Up to know, we discarded the longitude and latitude that carry geographical information. In short, the combination of this feature could help us to decide if there are locations associated with high-valued houses. Indeed, we could make a scatter plot where the x- and y-axis would be the latitude and longitude and the circle size and color would be linked with the house value in the district.
import seaborn as sns
sns.scatterplot(
data=california_housing.frame,
x="Longitude",
y="Latitude",
size="MedHouseVal",
hue="MedHouseVal",
palette="viridis",
alpha=0.5,
)
plt.legend(title="MedHouseVal", bbox_to_anchor=(1.05, 0.95), loc="upper left")
_ = plt.title("Median house value depending of\n their spatial location")
If you are not familiar with the state of California, it is interesting to notice that all datapoints show a graphical representation of this state. We note that the high-valued houses will be located on the coast, where the big cities from California are located: San Diego, Los Angeles, San Jose, or San Francisco.
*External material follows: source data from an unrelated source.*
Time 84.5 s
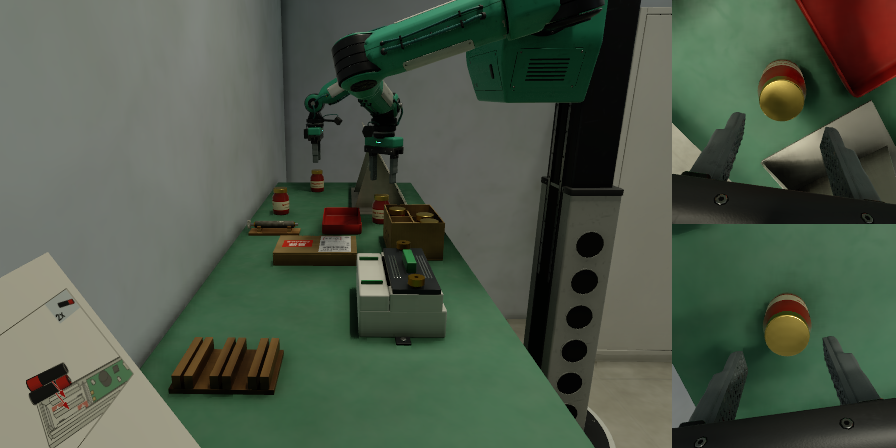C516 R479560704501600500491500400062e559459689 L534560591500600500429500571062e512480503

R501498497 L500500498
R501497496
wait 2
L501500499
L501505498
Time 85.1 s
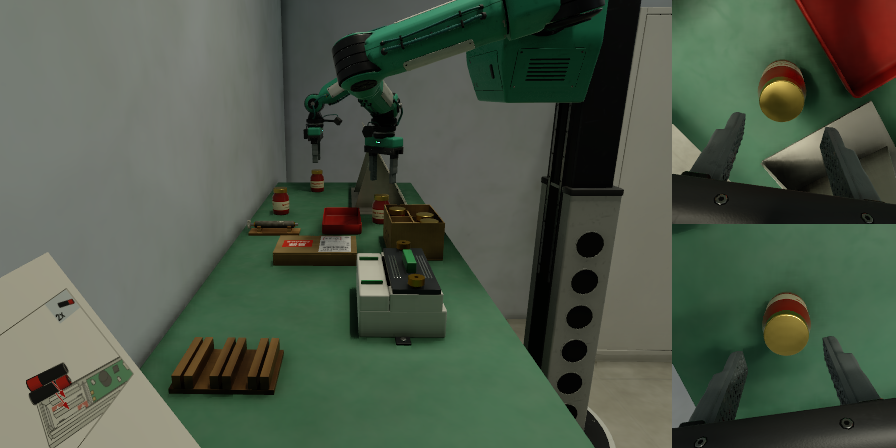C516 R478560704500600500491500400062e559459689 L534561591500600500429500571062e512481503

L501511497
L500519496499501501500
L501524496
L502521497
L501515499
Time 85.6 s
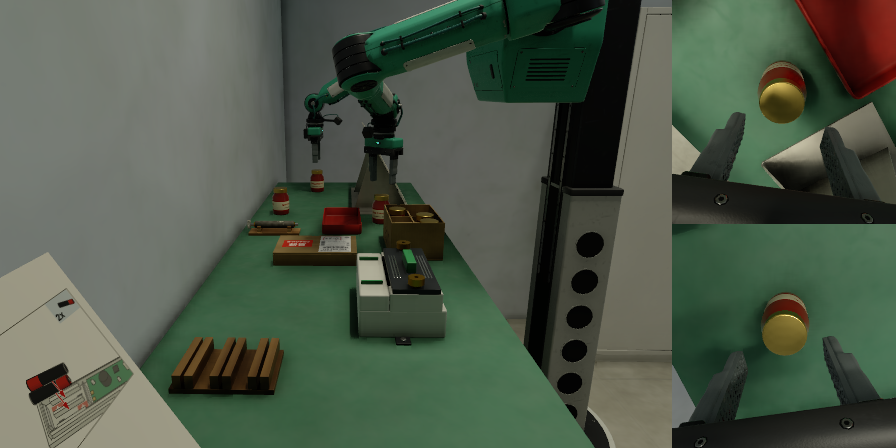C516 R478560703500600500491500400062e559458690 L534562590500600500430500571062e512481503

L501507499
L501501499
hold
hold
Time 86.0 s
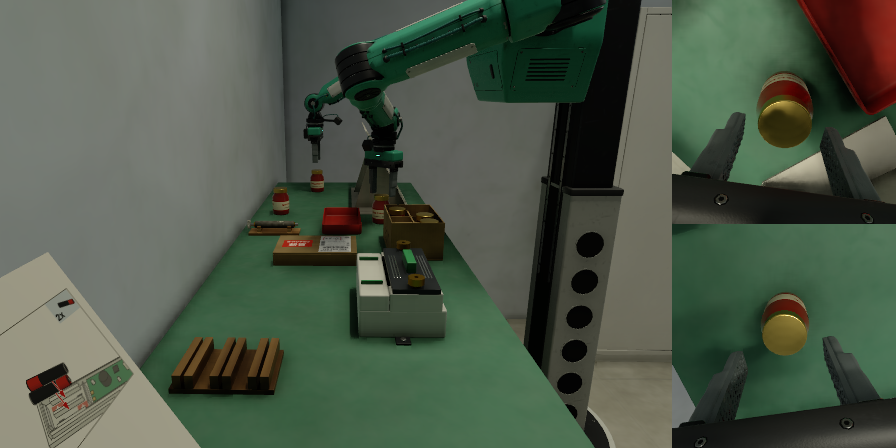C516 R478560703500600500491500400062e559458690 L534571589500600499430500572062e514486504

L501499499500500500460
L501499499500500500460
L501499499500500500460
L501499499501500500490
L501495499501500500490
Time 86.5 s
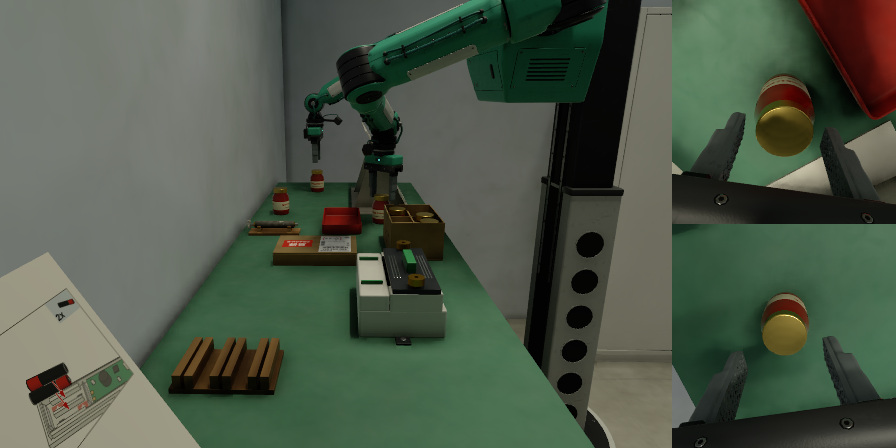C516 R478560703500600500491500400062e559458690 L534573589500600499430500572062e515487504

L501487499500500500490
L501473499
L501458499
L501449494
We can do a random subsampling to have less data points to plot but that could still allow us to see these specificities.
import numpy as np
rng = np.random.RandomState(0)
indices = rng.choice(
np.arange(california_housing.frame.shape[0]), size=500, replace=False
)
sns.scatterplot(
data=california_housing.frame.iloc[indices],
x="Longitude",
y="Latitude",
size="MedHouseVal",
hue="MedHouseVal",
palette="viridis",
alpha=0.5,
)
plt.legend(title="MedHouseVal", bbox_to_anchor=(1.05, 1), loc="upper left")
_ = plt.title("Median house value depending of\n their spatial location")
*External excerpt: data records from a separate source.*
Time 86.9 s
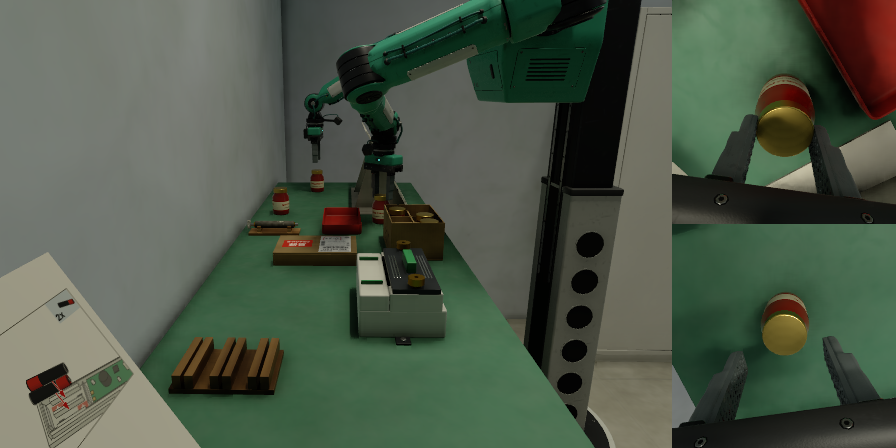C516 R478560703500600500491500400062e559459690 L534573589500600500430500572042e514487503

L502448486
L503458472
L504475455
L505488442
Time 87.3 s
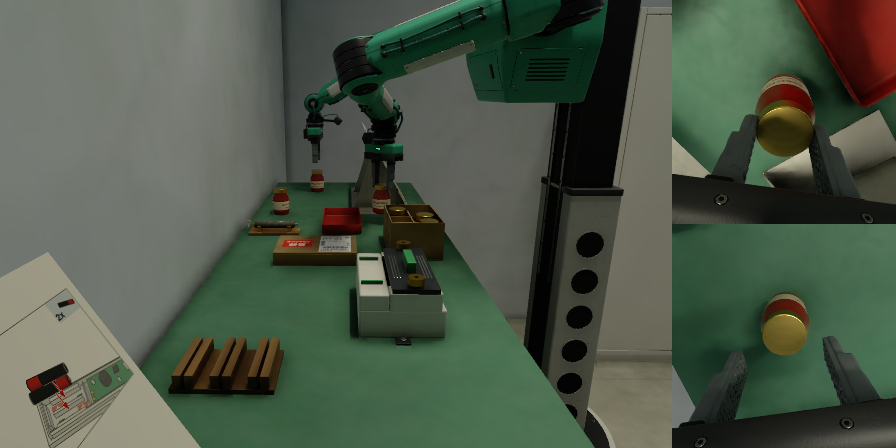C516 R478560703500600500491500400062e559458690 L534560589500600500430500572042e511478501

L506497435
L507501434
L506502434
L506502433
We can make a final analysis by making a pair plot of all features and the target but dropping the longitude and latitude. We will quantize the target such that we can create proper histogram.
import pandas as pd
# Drop the unwanted columns
columns_drop = ["Longitude", "Latitude"]
subset = california_housing.frame.iloc[indices].drop(columns=columns_drop)
# Quantize the target and keep the midpoint for each interval
subset["MedHouseVal"] = pd.qcut(subset["MedHouseVal"], 6, retbins=False)
subset["MedHouseVal"] = subset["MedHouseVal"].apply(lambda x: x.mid)
_ = sns.pairplot(data=subset, hue="MedHouseVal", palette="viridis")
While it is always complicated to interpret a pairplot since there is a lot of data, here we can get a couple of intuitions. We can confirm that some features have extreme values (outliers?). We can as well see that the median income is helpful to distinguish high-valued from low-valued houses.
Thus, creating a predictive model, we could expect the longitude, latitude, and the median income to be useful features to help at predicting the median house values.
If you are curious, we created a linear predictive model below and show the values of the coefficients obtained via cross-validation.
from sklearn.preprocessing import StandardScaler
from sklearn.linear_model import RidgeCV
from sklearn.pipeline import make_pipeline
from sklearn.model_selection import cross_validate
alphas = np.logspace(-3, 1, num=30)
model = make_pipeline(StandardScaler(), RidgeCV(alphas=alphas))
cv_results = cross_validate(
model,
california_housing.data,
california_housing.target,
return_estimator=True,
n_jobs=2,
)
score = cv_results["test_score"]
print(f"R2 score: {score.mean():.3f} ± {score.std():.3f}")
import pandas as pd
coefs = pd.DataFrame(
[est[-1].coef_ for est in cv_results["estimator"]],
columns=california_housing.feature_names,
)
color = {"whiskers": "black", "medians": "black", "caps": "black"}
coefs.plot.box(vert=False, color=color)
plt.axvline(x=0, ymin=-1, ymax=1, color="black", linestyle="--")
_ = plt.title("Coefficients of Ridge models\n via cross-validation")
It seems that the three features that we earlier spotted are found important by this model. But be careful regarding interpreting these coefficients. We let you go into the module "Interpretation" to go in depth regarding such experiment.